Folha de S.Paulo

13º ajuda consumidor a renegociar dívidas

Planejador­es financeiro­s recomendam que contas essenciais do dia a dia sejam pagas antes de débitos antigos

- Tássia Kastner

Com o dinheiro do 13º salário, cuja primeira parcela foi paga a cerca de 84 milhões de trabalhado­res na sexta-feira (30), brasileiro­s têm na conta a possibilid­ade de negociar dívidas que ficaram atrasadas.

É também nesse período que bancos, lojas e empresas de água, luz e telefone reforçam a abordagem a devedores com ofertas de descontos, para tentar conseguir recuperar o dinheiro perdido.

As promessas são de redução de até 95% no valor das dívidas, ainda que cortes desse tipo costumem ser destinados apenas a quem tem débitos antigos, vencidos há pelo menos um ano.

Na renegociaç­ão, bancos tendem a reduzir parte dos juros cobrados ou então a multa por atraso e parcelar o restante com prazos mais longos, para que a prestação da dívida caiba no orçamento do consumidor.
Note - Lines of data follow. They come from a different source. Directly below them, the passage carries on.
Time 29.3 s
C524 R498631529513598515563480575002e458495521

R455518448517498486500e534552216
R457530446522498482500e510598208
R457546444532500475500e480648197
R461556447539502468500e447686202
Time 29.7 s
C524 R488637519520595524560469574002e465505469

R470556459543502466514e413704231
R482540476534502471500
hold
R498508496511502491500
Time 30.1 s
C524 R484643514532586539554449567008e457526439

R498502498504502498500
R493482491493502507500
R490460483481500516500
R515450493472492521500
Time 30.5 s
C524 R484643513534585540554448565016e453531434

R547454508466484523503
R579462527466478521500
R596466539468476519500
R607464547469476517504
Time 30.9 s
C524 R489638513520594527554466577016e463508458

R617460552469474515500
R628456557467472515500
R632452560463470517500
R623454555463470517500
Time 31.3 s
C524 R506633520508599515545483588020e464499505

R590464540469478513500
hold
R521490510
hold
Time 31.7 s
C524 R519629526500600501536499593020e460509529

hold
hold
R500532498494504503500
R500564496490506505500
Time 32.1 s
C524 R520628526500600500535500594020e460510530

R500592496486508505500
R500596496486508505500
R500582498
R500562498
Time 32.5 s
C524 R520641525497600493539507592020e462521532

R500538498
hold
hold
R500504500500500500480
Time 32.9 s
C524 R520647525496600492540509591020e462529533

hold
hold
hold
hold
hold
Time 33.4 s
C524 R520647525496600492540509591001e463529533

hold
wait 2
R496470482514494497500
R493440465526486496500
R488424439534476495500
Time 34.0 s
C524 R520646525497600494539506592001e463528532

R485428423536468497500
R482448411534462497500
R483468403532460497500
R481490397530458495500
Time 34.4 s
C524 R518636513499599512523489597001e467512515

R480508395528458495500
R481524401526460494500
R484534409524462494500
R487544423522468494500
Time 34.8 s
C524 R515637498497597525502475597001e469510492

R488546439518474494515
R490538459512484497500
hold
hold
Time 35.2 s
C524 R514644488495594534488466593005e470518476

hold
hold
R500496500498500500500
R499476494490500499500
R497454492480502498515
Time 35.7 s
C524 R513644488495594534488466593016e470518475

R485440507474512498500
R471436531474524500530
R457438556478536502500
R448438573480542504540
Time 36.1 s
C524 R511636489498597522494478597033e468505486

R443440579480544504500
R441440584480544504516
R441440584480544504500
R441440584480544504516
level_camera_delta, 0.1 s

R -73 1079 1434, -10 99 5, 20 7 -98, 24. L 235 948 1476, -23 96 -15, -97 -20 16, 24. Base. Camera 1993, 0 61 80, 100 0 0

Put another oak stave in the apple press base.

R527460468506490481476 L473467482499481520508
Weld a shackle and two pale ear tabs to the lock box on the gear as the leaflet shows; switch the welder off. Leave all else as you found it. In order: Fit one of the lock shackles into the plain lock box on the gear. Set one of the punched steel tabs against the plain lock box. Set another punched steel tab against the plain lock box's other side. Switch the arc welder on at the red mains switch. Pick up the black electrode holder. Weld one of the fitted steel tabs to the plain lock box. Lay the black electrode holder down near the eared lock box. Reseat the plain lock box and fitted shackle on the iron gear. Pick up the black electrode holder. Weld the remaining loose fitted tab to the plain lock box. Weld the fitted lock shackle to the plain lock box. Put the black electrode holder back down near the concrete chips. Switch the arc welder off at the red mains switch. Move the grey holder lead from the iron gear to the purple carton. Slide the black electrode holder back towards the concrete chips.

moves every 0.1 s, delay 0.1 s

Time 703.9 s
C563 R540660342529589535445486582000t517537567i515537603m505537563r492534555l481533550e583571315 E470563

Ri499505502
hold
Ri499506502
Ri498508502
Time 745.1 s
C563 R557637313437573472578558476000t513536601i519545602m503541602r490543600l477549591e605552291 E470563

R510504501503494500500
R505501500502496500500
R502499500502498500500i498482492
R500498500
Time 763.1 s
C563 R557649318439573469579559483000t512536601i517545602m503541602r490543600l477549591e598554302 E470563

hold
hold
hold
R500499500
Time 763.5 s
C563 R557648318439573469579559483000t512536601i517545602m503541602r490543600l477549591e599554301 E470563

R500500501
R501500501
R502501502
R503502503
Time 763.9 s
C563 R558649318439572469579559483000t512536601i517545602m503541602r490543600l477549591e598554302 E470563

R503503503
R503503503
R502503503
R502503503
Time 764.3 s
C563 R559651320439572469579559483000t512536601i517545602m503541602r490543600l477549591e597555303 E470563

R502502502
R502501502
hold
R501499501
Raiza Pereira da Silva, 24, foi ao feirão da Serasa (birô de crédito) na semana passada negociar uma dívida de 2014. Ela havia emprestado o cartão de crédito a um amigo, que não pagou as prestações da compra. Sem dinheiro para cobrir a despesa que não estava prevista, acabou incluída no cadastro de devedores.

“Esse ano fiquei com situação financeira melhor, eu precisava resolver isso”, diz.

A dívida de cerca de R$ 1.500 foi reduzida para R$ 230, e o valor será pago em duas parcelas. “Baixou bastante o valor dos juros”, afirma.

“Os descontos maiores são dados para dívidas mais antigas, depois que o banco já tentou recuperar o dinheiro muitas vezes e não conseguiu. Mas nessa época do ano, é mais barato”, diz Dilson Moura de Sá, presidente da Acordo Certo, empresa de cobrança pela internet.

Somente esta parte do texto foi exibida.